И вот долгожданный момент наступил. Нужно было послать от института трёх человек в Париж, в издательство «Юманите». Одним из делегатов был Марк.
– Не буду рассказывать, как тогда готовились – точнее, готовили – к таким поездкам, – он улыбнулся Марте. – Но имена некоторых французских коммунистических лидеров того времени я помню до сих пор.
– Тебе совсем не было страшно? Один, незаконно…
– Страшно?.. Нет, в этом смысле – нет. Я был молод и полон энергии и к тому же – одержим идеей уехать. Это была, с одной стороны, мания, но с другой – неиссякаемый источник, откуда я черпал и силы, и веру в успех. Если я чего и боялся, так это того, что план может не сработать и что-то помешает остаться.
Словно вынырнув внезапно из далёких воспоминаний, он обнял Марту, пристально глядя ей в глаза.
– Сила духа – вот единственное, что нужно, чтобы решиться и выполнить подобное. У тебя она тоже есть.
Поцелуи прервали разговор – и не стало больше ничего.
Когда вечером они прощались, Марта ощущала себя песчинкой в бескрайней пустыне – мельчайшей частицей стихии; частицей крохотной, безвольной и бессильной что-либо изменить, на что-либо повлиять. Осознание кратковременности как этой встречи, так и их отношений в целом приводило её в отчаяние.
Когда вечером Марта вернулась с Мишей домой, в первое мгновение ей даже показалось странным, что вопреки тому, что в душе её произошёл такой переворот, всё вокруг оставалось по-прежнему. Но дом, это место, где всё было родным и привычным, где столько лет она всё же была счастлива, несмотря ни на что, несколько успокоил её смятение и загнал мысли о прошедшем дне подальше на задворки сознания. Она даже была рада, что Борис в этот день пришёл рано, – необходимость поддерживать разговор, вести себя, как ни в чём не бывало, не давали соскользнуть туда, где – она знала! – уже поджидали острая тоска по Марку, боль разлуки, горечь бессилия. Марта даже села после ужина смотреть с мужем телевизор, комментируя то какое-то глупое ток-шоу, то очередную серию ещё более глупого сериала.

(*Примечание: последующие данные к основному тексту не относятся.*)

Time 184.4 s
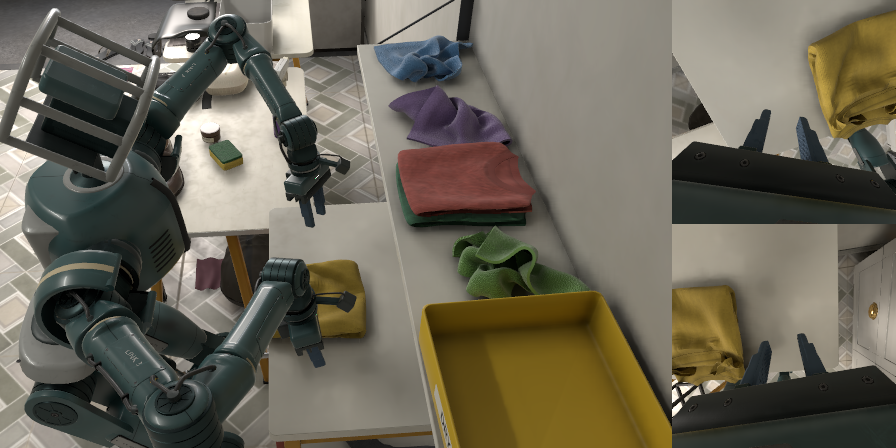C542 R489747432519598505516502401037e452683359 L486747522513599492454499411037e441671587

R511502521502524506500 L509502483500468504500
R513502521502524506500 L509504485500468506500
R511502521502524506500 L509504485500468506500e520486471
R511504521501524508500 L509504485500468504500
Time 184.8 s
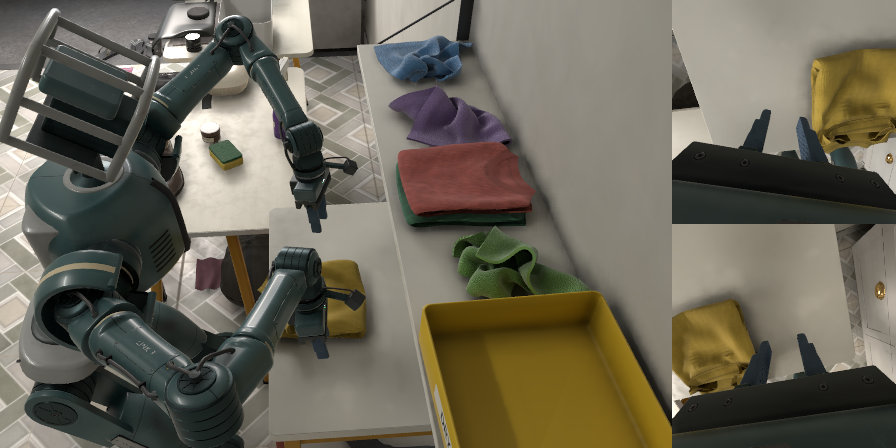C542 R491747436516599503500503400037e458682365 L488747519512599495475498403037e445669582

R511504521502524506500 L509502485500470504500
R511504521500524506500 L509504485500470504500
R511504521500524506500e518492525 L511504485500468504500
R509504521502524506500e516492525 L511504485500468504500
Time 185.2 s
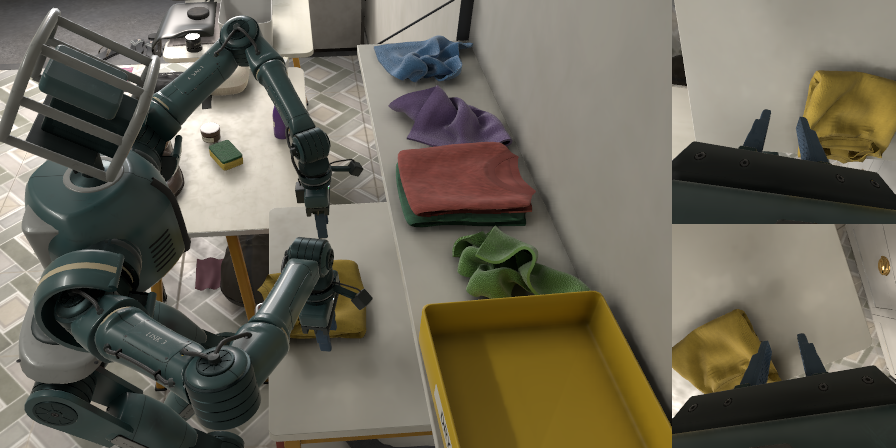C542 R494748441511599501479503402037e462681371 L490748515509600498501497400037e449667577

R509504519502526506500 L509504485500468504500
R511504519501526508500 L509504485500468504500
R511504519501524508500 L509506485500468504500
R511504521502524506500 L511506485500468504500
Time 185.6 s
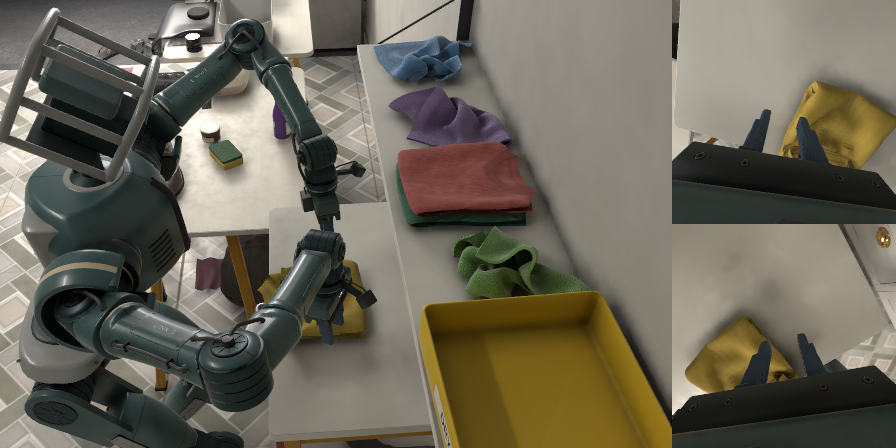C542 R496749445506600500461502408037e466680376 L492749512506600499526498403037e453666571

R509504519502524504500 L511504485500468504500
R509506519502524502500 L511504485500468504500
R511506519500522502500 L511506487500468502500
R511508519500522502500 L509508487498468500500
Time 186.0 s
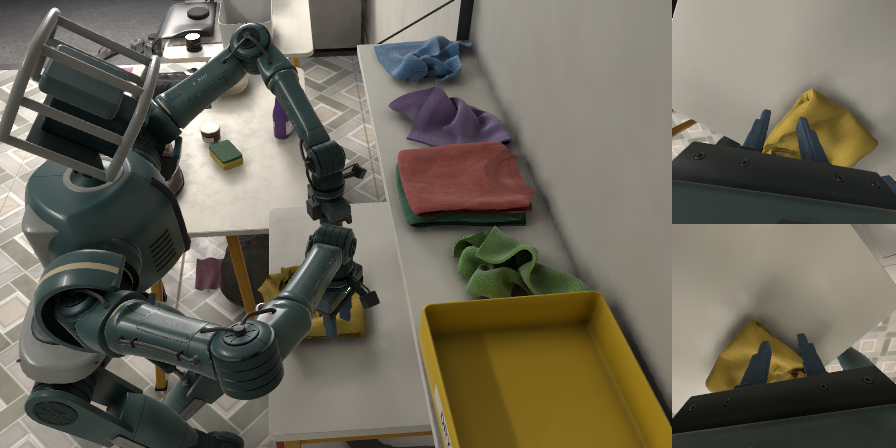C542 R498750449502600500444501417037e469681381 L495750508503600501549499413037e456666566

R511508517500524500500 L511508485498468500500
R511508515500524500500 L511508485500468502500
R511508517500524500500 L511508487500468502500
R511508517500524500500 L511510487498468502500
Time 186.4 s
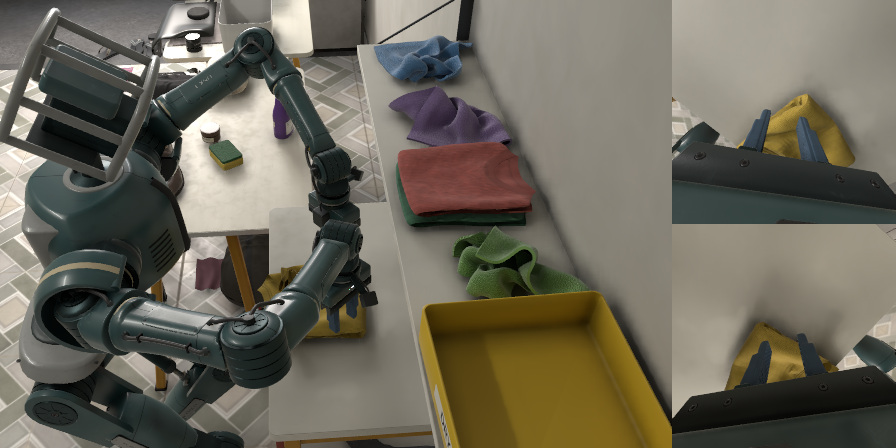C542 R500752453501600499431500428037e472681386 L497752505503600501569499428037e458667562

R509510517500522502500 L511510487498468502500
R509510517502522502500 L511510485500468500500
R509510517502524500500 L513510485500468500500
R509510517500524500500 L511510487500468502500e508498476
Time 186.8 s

– Что-то ты сегодня особенно критична, – шутливо заметил Борис. – Ну ты же понимаешь, что это не рассчитано на серьёзный просмотр! Это рассчитано на то, что люди, придя с работы, хотят расслабиться, ни о чём не думать и дать отдых голове.
– Да уж… Ни о чём не думать – не значит культивировать мышление неандертальца… Порой мне кажется, что голове это даёт не отдых, а высушивание мозгов. – На экране в этот момент как раз разыгрывалась семейная сцена, судя по всему, задуманная как комическая. – Неужели это смешно?! – она недоумевала совершенно искренне. – У Миши на утреннике некоторые дети в сценках играют лучше, чем эти истуканы!